Tina Curwen studied MBChB Medicine at ARU, and was among our first cohort of medical students to graduate in 2023. She reflects on her university journey.
Before arriving at ARU, I completed a Forensic Science degree and trained as a teacher. After a few years of dealing with rowdy classrooms and endless lesson plans, I decided it was time for a change and another challenge. And what’s more peaceful and stress-free than a career in medicine?
My journey with ARU started with a phone call from the admissions team offering me a space on the Medicine course, after being rejected from my four other options. That call changed everything, and I couldn’t believe I had been offered a place. The feeling of excitement mixed with imposter syndrome is unforgettable, and still gives me goosebumps. It was even more special that I’ve been part of the first cohort at the School of Medicine.
My journey has been filled with laughter, tears, long nights studying, and enough coffee to fuel an army with many challenges along the way, but it’s made my experience more of an adventure and has been made easier by the support I’ve been able to access from ARU.
As this was my second degree, I wasn’t eligible for the usual student finance which posed a huge challenge and meant I was working alongside a very demanding course. Thankfully, some of this pressure was relieved by being awarded an ARU bursary in my first year, and access to a hardship fund when times were particularly tough in my third year, without which, would have made it difficult for me to complete the course as well as keep up with my volunteering commitments with the Students' Union and as a special constable with Essex Police.
I also had the opportunity to volunteer in India which would not have been a possibility had it not been subsidised by ARU. This trip pushed me out of my comfort zone; I faced new challenges and learnt more about myself and the world. I came away with a deeper understanding of what is truly important in life, and I was reminded of the power of kindness, compassion, and courage. I am grateful that these trips are accessible to all students and I was very lucky to have been given the opportunity; an opportunity that wouldn’t have been possible without the support of ARU, and its alumni.

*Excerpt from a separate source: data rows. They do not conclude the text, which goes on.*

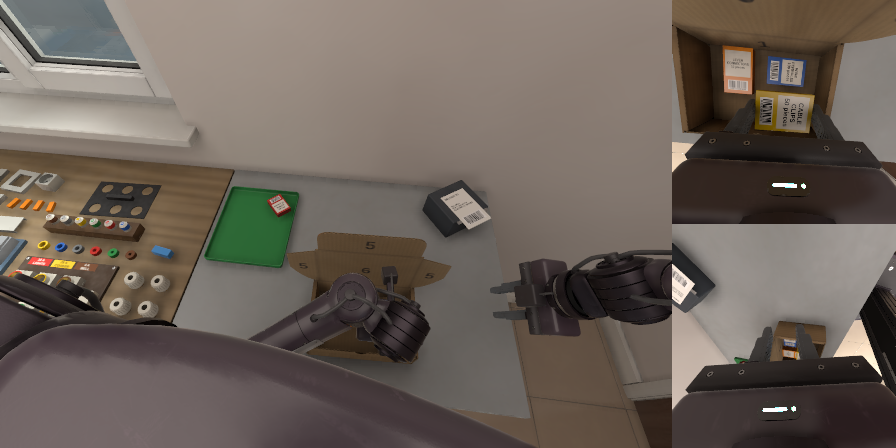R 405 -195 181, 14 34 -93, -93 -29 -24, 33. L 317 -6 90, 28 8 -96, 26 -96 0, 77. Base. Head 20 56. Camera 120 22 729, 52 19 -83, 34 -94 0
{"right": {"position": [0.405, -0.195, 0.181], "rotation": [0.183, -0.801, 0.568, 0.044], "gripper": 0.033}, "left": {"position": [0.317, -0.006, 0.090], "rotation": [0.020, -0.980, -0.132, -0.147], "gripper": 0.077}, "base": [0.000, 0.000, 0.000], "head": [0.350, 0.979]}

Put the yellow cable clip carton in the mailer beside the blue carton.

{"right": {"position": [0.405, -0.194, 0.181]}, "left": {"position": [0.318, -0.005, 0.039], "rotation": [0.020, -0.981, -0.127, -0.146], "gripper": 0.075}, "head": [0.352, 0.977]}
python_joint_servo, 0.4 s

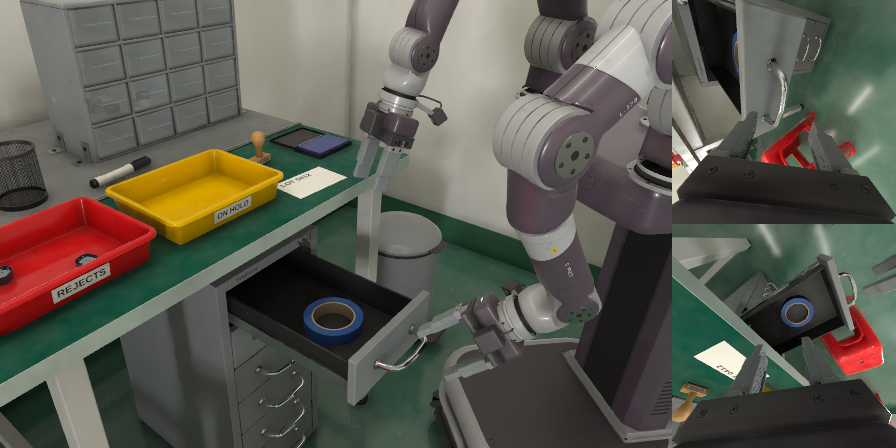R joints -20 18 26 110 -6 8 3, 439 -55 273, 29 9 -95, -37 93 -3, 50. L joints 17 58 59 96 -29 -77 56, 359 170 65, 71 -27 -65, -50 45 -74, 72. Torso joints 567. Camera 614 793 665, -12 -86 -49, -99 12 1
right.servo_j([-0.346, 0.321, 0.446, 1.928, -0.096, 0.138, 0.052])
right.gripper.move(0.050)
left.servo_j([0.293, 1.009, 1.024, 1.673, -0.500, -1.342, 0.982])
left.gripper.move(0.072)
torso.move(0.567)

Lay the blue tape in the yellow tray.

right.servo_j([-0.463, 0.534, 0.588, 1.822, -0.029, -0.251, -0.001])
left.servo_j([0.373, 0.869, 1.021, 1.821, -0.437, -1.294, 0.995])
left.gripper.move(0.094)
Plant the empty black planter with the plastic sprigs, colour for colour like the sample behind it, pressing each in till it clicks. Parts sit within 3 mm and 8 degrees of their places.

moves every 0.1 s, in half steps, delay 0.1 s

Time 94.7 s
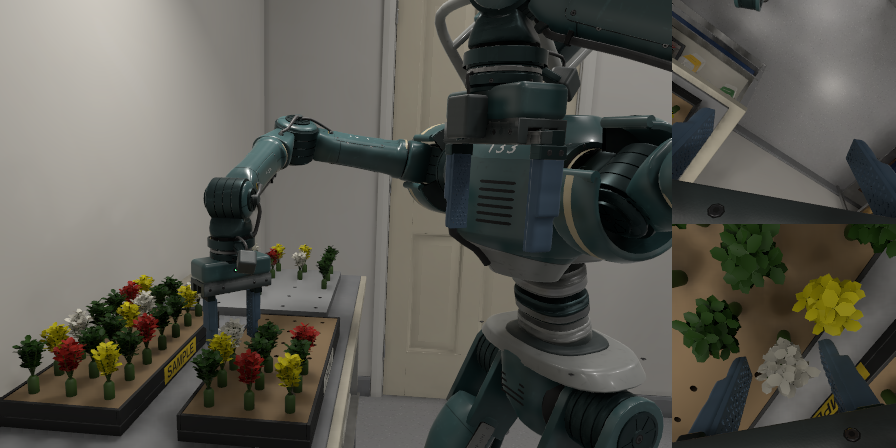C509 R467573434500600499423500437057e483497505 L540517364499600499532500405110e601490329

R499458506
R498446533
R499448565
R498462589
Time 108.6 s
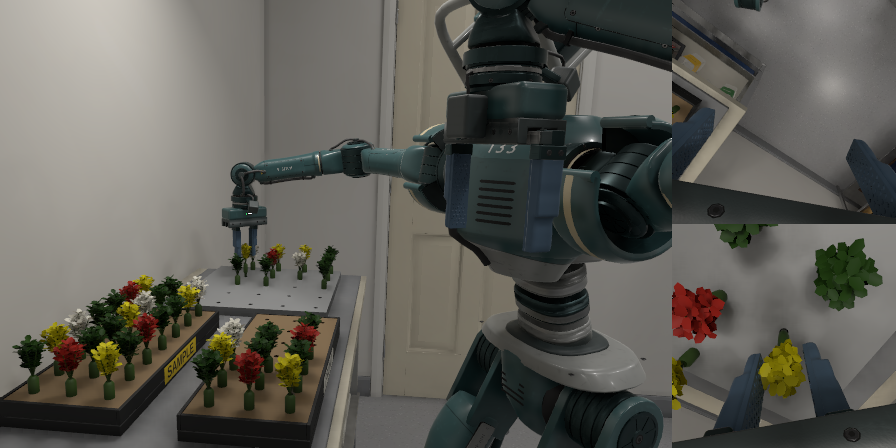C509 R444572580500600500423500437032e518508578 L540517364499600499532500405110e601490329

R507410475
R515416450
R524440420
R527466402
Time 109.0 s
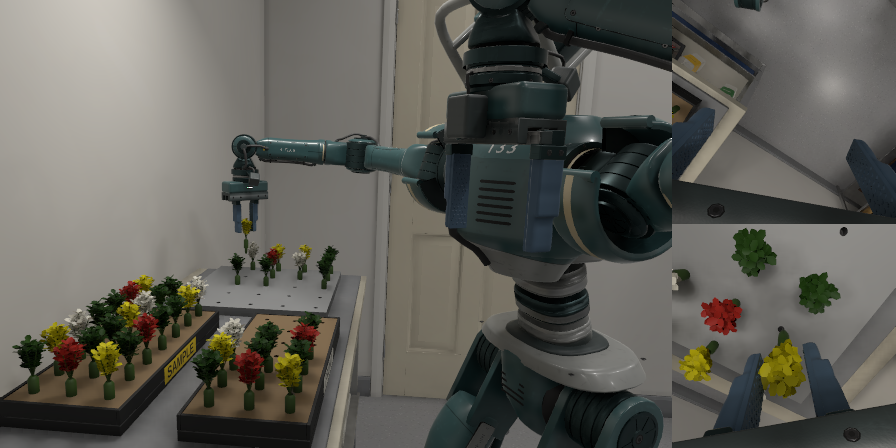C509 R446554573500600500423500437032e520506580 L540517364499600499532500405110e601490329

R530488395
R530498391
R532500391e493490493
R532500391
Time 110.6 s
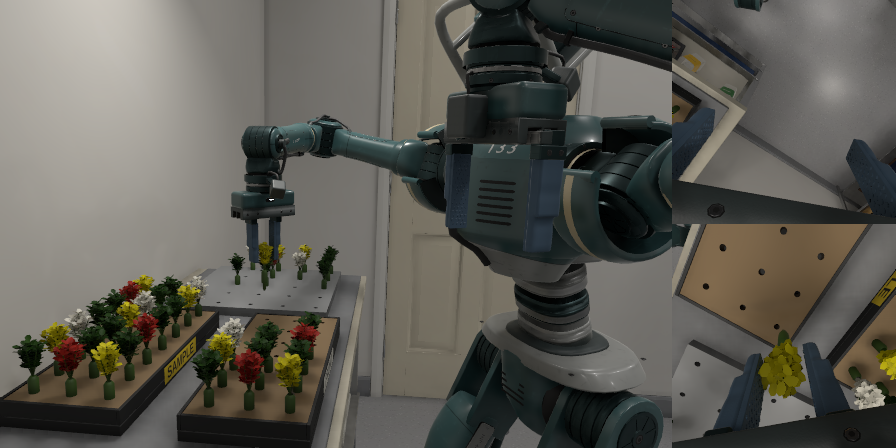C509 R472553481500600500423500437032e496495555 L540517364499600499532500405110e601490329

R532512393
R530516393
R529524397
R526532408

Reflecting on the past five years, I realise just how much I’ve been able to achieve. Setting up the Pets as Therapy wellbeing visits, taking part in research projects, founding two Students' Union societies, and organising collections for the homeless fill me with a sense of pride and accomplishment.
I could never have imagined that the phone call five years ago would lead to such a fulfilling academic journey. It’s been a long and challenging road, but I’m grateful for the opportunities that have come my way and I can’t wait to see where this new adventure takes me. ARU has really developed me, and I thank the University for taking a chance on me and allowing me these amazing opportunities.
To everyone who has been there along the way, my family and friends, my mentors, lecturers, and all the staff and alumni at ARU who have been part of my journey and helped me succeed, I want to say thank you all for your support, and cheers to the next chapter!